Assez longtemps pour que tous ceux qu’il connaissait se soient mariés depuis. Plus d’une fois, peut-être. Ou plus de deux. Qu’ils aient eu le temps de faire des gosses. De décrocher un boulot qui aurait fini par leur réussir, leur valoir des promotions, des titres et des bureaux avec des fenêtres, peut-être même des cartes de crédit de leur boîte dans la poche. Assez longtemps pour que les étagères de leur salon se soient remplies d’albums photos où seraient archivés les clichés de leurs vacances d’été à Pensacola et Gulfport et au parc de Six Flags quand les enfants auraient grandi et peut-être même à Disneyworld.
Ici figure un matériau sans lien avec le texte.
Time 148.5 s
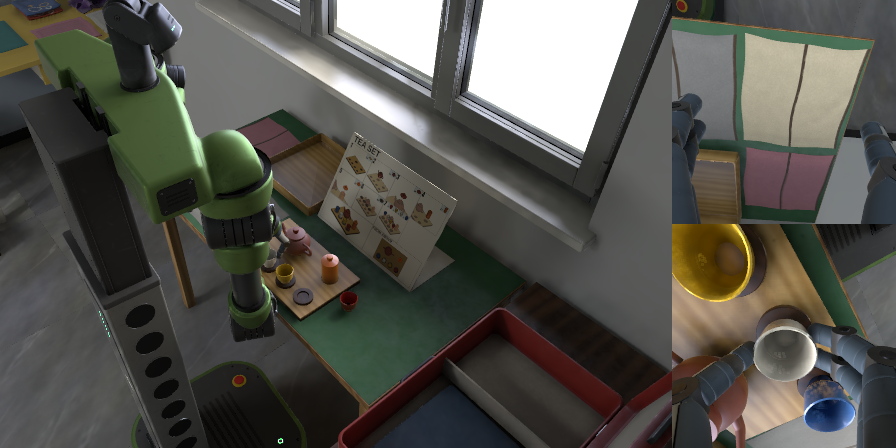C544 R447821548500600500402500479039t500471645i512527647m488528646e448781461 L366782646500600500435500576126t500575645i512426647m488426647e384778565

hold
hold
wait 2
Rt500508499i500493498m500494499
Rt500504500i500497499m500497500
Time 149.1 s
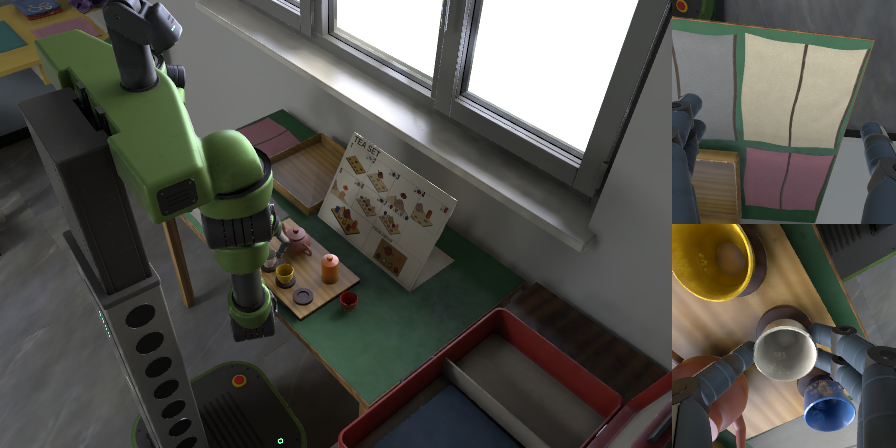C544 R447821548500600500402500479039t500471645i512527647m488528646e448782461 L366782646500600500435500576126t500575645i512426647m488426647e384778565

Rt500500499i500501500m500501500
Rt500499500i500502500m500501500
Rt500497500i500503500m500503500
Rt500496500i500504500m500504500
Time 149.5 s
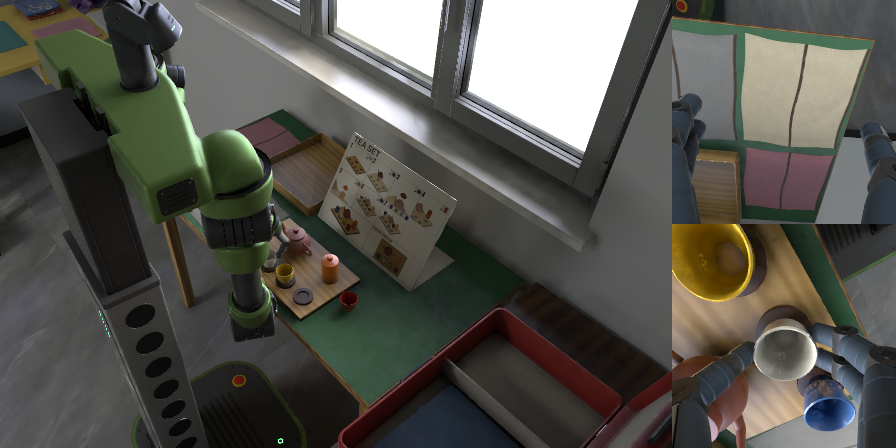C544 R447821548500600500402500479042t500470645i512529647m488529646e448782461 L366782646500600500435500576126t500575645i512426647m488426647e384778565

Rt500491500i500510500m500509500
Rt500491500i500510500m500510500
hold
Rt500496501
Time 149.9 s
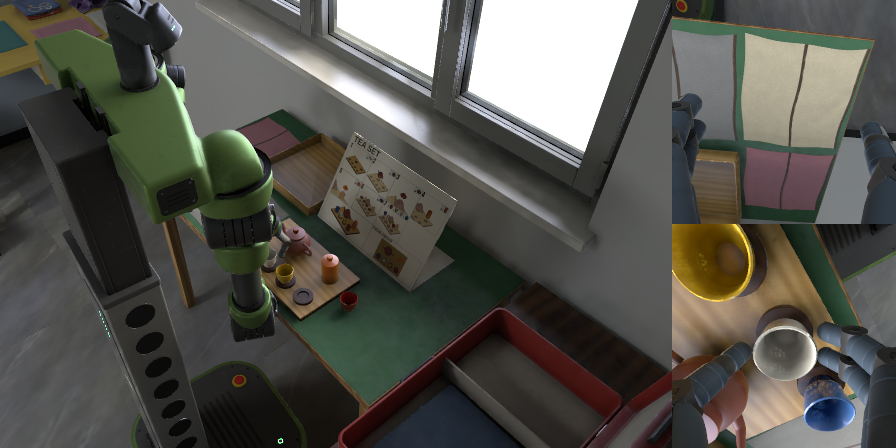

Assez longtemps pour en être à leur deuxième maison parce que la première serait devenue trop petite. Assez longtemps pour qu’ils soient aujourd’hui au volant de bagnoles qu’ils s’étaient autrefois juré de ne jamais avoir, des voitures à portières coulissantes avec une galerie sur le toit et des porte-gobelets pour tout le monde. Assez longtemps pour qu’ils aient oublié ceux qui n’étaient plus là. Assez longtemps pour que leur corps ait changé et que leur visage ait changé et que l’implantation de leurs cheveux ait changé et que leur personnalité ait changé et assez longtemps pour qu’aient surgi de nouveaux magasins et de nouveaux restaurants afin de satisfaire aux besoins de la nouvelle population.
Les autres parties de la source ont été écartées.